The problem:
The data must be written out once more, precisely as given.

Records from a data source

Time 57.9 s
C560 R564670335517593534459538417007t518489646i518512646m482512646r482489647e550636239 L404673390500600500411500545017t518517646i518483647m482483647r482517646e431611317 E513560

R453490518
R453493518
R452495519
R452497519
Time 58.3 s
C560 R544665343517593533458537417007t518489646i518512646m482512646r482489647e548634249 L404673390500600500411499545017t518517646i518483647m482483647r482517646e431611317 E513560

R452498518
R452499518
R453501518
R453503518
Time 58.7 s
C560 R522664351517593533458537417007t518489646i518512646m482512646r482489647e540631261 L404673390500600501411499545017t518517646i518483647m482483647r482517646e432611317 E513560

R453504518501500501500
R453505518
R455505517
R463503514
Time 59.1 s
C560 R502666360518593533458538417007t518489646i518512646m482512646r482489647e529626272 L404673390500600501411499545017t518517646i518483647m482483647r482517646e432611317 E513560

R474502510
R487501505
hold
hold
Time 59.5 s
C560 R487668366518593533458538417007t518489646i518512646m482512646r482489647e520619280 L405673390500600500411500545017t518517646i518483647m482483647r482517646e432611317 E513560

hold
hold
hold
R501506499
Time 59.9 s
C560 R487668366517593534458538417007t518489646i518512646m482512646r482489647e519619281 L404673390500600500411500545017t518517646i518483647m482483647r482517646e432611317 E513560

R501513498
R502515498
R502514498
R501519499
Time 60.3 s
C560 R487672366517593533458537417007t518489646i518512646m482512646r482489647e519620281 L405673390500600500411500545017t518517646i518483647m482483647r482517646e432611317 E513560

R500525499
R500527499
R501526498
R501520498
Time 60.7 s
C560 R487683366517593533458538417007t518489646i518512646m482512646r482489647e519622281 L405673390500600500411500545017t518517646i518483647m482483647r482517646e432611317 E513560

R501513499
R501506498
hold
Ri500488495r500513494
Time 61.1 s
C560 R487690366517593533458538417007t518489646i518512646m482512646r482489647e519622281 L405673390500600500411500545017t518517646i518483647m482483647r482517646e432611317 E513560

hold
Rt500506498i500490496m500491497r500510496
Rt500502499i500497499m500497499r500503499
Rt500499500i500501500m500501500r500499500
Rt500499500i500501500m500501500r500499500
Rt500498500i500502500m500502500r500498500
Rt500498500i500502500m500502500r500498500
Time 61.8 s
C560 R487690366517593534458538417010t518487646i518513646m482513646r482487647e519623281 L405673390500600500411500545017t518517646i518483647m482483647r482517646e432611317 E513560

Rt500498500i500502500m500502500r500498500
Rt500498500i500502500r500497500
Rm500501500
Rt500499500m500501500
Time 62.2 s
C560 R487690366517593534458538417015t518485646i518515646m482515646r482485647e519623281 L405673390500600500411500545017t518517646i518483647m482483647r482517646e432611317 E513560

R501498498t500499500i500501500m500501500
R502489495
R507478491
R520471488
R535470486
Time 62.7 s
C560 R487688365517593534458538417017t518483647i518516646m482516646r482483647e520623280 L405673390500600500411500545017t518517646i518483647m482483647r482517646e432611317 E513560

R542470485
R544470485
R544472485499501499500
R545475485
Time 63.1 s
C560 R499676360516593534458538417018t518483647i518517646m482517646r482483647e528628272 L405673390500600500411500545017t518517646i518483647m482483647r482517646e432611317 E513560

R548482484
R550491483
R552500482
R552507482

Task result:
Time 57.9 s
C560 R564670335517593534459538417007t518489646i518512646m482512646r482489647e550636239 L404673390500600500411500545017t518517646i518483647m482483647r482517646e431611317 E513560

R453490518
R453493518
R452495519
R452497519
Time 58.3 s
C560 R544665343517593533458537417007t518489646i518512646m482512646r482489647e548634249 L404673390500600500411499545017t518517646i518483647m482483647r482517646e431611317 E513560

R452498518
R452499518
R453501518
R453503518
Time 58.7 s
C560 R522664351517593533458537417007t518489646i518512646m482512646r482489647e540631261 L404673390500600501411499545017t518517646i518483647m482483647r482517646e432611317 E513560

R453504518501500501500
R453505518
R455505517
R463503514
Time 59.1 s
C560 R502666360518593533458538417007t518489646i518512646m482512646r482489647e529626272 L404673390500600501411499545017t518517646i518483647m482483647r482517646e432611317 E513560

R474502510
R487501505
hold
hold
Time 59.5 s
C560 R487668366518593533458538417007t518489646i518512646m482512646r482489647e520619280 L405673390500600500411500545017t518517646i518483647m482483647r482517646e432611317 E513560

hold
hold
hold
R501506499
Time 59.9 s
C560 R487668366517593534458538417007t518489646i518512646m482512646r482489647e519619281 L404673390500600500411500545017t518517646i518483647m482483647r482517646e432611317 E513560

R501513498
R502515498
R502514498
R501519499
Time 60.3 s
C560 R487672366517593533458537417007t518489646i518512646m482512646r482489647e519620281 L405673390500600500411500545017t518517646i518483647m482483647r482517646e432611317 E513560

R500525499
R500527499
R501526498
R501520498
Time 60.7 s
C560 R487683366517593533458538417007t518489646i518512646m482512646r482489647e519622281 L405673390500600500411500545017t518517646i518483647m482483647r482517646e432611317 E513560

R501513499
R501506498
hold
Ri500488495r500513494
Time 61.1 s
C560 R487690366517593533458538417007t518489646i518512646m482512646r482489647e519622281 L405673390500600500411500545017t518517646i518483647m482483647r482517646e432611317 E513560

hold
Rt500506498i500490496m500491497r500510496
Rt500502499i500497499m500497499r500503499
Rt500499500i500501500m500501500r500499500
Rt500499500i500501500m500501500r500499500
Rt500498500i500502500m500502500r500498500
Rt500498500i500502500m500502500r500498500
Time 61.8 s
C560 R487690366517593534458538417010t518487646i518513646m482513646r482487647e519623281 L405673390500600500411500545017t518517646i518483647m482483647r482517646e432611317 E513560

Rt500498500i500502500m500502500r500498500
Rt500498500i500502500r500497500
Rm500501500
Rt500499500m500501500
Time 62.2 s
C560 R487690366517593534458538417015t518485646i518515646m482515646r482485647e519623281 L405673390500600500411500545017t518517646i518483647m482483647r482517646e432611317 E513560

R501498498t500499500i500501500m500501500
R502489495
R507478491
R520471488
R535470486
Time 62.7 s
C560 R487688365517593534458538417017t518483647i518516646m482516646r482483647e520623280 L405673390500600500411500545017t518517646i518483647m482483647r482517646e432611317 E513560

R542470485
R544470485
R544472485499501499500
R545475485
Time 63.1 s
C560 R499676360516593534458538417018t518483647i518517646m482517646r482483647e528628272 L405673390500600500411500545017t518517646i518483647m482483647r482517646e432611317 E513560

R548482484
R550491483
R552500482
R552507482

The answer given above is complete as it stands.